Asynchronous Job Processing¶
This guide explains asynchronous job processing in Redshift Spectra, which is used by the Bulk API for large-scale data operations.
Overview¶
Redshift Spectra uses two execution models:
| API | Execution Model | Best For |
|---|---|---|
| Query API | Synchronous | Interactive queries, small results (≤10K rows) |
| Bulk API | Asynchronous | Large exports, ETL operations, unlimited rows |
flowchart LR
subgraph Sync["Query API (Synchronous)"]
direction TB
S1[Submit Query] --> S2[Wait for Execution]
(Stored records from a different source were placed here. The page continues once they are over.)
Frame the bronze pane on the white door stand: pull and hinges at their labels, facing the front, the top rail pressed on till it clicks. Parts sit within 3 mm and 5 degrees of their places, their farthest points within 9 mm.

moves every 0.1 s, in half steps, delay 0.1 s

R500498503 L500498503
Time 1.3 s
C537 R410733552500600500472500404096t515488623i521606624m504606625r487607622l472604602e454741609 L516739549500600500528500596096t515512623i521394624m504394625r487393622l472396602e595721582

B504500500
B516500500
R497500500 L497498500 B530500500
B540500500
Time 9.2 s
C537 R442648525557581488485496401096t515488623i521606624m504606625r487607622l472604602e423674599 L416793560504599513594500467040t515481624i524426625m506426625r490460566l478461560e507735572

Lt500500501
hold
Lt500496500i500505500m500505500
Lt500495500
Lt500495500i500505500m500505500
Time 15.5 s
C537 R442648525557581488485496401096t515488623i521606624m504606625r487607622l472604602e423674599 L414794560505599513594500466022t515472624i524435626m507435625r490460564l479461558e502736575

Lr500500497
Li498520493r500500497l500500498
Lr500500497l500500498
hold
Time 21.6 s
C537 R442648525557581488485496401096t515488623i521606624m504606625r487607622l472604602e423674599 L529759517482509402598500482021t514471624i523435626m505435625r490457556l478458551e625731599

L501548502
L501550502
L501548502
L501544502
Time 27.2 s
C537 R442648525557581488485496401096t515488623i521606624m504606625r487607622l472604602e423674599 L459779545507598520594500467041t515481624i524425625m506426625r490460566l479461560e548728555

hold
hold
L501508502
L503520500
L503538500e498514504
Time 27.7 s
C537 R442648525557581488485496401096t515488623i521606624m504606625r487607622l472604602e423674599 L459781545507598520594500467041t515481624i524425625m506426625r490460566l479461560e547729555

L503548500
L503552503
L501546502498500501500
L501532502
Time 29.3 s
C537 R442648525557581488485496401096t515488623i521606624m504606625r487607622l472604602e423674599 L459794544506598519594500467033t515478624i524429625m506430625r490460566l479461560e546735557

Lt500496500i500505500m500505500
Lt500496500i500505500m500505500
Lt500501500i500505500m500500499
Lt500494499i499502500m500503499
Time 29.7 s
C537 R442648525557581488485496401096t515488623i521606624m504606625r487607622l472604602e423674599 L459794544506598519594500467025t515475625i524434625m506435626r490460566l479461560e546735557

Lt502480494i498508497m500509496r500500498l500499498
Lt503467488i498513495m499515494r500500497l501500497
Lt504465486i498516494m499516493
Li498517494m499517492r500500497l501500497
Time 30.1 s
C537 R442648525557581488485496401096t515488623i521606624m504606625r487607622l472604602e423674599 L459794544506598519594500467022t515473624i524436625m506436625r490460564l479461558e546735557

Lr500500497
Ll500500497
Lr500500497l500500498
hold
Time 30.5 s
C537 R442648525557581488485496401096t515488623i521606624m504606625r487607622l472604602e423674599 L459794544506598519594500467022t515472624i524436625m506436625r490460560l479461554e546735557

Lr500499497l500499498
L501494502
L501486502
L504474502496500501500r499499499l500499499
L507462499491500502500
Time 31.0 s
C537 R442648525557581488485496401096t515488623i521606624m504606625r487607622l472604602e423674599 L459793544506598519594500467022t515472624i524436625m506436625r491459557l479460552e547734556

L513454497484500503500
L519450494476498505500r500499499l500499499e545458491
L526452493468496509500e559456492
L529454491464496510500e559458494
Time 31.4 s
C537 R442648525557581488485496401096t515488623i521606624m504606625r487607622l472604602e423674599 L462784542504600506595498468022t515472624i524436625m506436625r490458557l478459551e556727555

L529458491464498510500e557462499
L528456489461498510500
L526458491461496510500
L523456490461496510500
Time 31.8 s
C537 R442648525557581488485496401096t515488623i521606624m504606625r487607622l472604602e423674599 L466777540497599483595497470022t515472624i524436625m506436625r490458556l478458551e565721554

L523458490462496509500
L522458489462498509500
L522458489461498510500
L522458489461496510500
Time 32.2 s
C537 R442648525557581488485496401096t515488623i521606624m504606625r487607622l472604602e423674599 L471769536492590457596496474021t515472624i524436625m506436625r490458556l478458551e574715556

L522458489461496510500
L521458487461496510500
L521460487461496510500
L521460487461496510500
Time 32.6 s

S2 --> S3[Receive Results]
end
subgraph Async["Bulk API (Asynchronous)"]
direction TB
A1[Create Job] --> A2[Upload Data]
A2 --> A3[Start Processing]
A3 --> A4[Poll Status]
A4 --> A5[Download Results]
end
Why Asynchronous?¶
The asynchronous pattern solves fundamental challenges with large-scale data operations:
Timeout Constraints¶
flowchart LR
subgraph Limits["Platform Limits"]
L1["API Gateway: 30s"]
L2["Lambda: 15 min"]
L3["Bulk Query: Hours"]
end
L3 -.->|"Exceeds"| L1
L3 -.->|"Exceeds"| L2
- API Gateway timeout: 30 seconds maximum
- Lambda timeout: 15 minutes configurable
- Large queries: May take hours to complete
The asynchronous pattern decouples request handling from query execution, allowing operations to run for up to 24 hours.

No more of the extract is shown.